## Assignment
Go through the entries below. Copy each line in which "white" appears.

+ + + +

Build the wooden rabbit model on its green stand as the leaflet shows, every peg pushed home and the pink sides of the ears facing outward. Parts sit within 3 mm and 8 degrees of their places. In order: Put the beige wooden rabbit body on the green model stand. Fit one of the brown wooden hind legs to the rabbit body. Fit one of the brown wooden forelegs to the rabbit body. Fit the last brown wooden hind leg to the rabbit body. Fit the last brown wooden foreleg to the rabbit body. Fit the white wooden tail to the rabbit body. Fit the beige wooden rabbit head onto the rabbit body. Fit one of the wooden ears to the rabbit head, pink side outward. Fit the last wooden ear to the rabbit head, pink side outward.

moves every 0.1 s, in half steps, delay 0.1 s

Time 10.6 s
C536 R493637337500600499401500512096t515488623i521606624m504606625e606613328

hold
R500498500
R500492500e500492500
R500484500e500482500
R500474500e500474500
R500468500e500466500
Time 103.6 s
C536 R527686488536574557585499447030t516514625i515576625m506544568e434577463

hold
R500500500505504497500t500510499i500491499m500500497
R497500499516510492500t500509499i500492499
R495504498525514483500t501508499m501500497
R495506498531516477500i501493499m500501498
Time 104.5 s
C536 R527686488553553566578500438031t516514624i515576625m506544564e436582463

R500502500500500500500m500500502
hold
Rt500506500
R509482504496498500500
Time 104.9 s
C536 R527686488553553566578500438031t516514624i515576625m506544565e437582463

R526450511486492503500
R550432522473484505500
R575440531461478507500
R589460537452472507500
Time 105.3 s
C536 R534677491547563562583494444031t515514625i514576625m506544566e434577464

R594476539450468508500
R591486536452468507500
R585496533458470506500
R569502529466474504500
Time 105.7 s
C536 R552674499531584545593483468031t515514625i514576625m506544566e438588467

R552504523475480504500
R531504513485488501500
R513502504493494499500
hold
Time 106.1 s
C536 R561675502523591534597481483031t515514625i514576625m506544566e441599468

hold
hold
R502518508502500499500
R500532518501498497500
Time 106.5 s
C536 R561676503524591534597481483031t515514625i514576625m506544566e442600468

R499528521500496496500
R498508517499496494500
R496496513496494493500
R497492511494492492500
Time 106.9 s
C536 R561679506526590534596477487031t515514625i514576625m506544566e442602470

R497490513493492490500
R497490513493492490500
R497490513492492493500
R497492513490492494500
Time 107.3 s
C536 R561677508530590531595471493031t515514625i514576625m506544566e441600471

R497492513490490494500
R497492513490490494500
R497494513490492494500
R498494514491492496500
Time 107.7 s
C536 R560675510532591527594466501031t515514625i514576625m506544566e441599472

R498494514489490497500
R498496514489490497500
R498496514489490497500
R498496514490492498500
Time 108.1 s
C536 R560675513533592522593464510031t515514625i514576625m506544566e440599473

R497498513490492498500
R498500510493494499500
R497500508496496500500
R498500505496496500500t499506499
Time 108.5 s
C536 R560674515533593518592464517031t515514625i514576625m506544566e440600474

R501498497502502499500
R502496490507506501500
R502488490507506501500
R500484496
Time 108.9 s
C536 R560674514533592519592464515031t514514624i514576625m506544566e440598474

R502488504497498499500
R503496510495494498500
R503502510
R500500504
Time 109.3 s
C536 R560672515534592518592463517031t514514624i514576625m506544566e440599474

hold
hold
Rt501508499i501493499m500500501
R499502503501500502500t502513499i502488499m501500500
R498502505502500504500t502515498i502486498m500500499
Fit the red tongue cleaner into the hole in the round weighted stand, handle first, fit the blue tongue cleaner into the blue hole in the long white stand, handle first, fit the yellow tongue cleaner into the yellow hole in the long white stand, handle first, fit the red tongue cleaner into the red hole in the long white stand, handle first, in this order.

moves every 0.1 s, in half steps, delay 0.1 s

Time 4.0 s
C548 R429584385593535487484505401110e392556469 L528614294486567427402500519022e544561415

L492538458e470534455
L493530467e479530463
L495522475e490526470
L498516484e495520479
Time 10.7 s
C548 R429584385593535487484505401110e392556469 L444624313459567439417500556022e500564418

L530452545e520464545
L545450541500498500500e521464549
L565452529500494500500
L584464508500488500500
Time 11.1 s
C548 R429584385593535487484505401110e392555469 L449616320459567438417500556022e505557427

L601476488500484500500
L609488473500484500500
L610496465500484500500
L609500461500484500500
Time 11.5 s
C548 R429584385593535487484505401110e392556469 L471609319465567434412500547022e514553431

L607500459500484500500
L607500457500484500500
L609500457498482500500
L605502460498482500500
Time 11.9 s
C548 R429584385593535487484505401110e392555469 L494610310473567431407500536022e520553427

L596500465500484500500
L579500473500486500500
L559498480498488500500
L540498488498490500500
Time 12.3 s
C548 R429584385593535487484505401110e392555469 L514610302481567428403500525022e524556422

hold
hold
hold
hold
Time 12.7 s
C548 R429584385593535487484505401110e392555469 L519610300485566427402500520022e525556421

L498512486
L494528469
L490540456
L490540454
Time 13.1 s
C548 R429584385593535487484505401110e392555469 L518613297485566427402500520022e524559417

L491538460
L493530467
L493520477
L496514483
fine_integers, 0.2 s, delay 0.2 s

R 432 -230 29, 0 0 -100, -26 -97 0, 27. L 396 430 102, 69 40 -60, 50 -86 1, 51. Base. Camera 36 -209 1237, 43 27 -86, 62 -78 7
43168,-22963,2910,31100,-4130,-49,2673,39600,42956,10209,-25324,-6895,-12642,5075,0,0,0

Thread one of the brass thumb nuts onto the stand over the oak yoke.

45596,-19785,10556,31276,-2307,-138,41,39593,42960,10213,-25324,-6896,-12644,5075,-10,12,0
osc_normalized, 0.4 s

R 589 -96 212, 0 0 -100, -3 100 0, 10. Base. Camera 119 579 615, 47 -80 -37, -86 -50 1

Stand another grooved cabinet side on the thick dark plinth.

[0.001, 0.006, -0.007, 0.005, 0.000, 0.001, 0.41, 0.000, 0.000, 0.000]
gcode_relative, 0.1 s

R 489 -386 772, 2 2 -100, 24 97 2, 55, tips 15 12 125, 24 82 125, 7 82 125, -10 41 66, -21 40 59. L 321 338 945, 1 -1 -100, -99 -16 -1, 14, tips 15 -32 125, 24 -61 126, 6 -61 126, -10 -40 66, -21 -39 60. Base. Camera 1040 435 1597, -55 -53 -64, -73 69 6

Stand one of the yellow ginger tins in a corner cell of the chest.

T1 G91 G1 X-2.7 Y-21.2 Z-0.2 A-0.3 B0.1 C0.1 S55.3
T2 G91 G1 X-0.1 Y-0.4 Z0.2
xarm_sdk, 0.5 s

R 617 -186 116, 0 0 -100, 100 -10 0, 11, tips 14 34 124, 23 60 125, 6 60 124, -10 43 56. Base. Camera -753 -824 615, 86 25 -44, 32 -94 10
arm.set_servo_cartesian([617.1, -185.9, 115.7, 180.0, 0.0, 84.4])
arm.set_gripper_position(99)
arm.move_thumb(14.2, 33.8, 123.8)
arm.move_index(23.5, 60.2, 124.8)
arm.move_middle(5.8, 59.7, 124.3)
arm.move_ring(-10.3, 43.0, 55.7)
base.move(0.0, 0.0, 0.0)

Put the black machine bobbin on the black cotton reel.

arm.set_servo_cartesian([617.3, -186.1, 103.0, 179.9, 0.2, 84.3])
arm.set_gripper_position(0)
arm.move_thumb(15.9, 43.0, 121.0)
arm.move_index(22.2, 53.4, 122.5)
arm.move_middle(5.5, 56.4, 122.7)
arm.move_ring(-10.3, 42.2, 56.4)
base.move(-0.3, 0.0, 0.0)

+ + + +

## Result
Build the wooden rabbit model on its green stand as the leaflet shows, every peg pushed home and the pink sides of the ears facing outward. Parts sit within 3 mm and 8 degrees of their places. In order: Put the beige wooden rabbit body on the green model stand. Fit one of the brown wooden hind legs to the rabbit body. Fit one of the brown wooden forelegs to the rabbit body. Fit the last brown wooden hind leg to the rabbit body. Fit the last brown wooden foreleg to the rabbit body. Fit the white wooden tail to the rabbit body. Fit the beige wooden rabbit head onto the rabbit body. Fit one of the wooden ears to the rabbit head, pink side outward. Fit the last wooden ear to the rabbit head, pink side outward.
Fit the red tongue cleaner into the hole in the round weighted stand, handle first, fit the blue tongue cleaner into the blue hole in the long white stand, handle first, fit the yellow tongue cleaner into the yellow hole in the long white stand, handle first, fit the red tongue cleaner into the red hole in the long white stand, handle first, in this order.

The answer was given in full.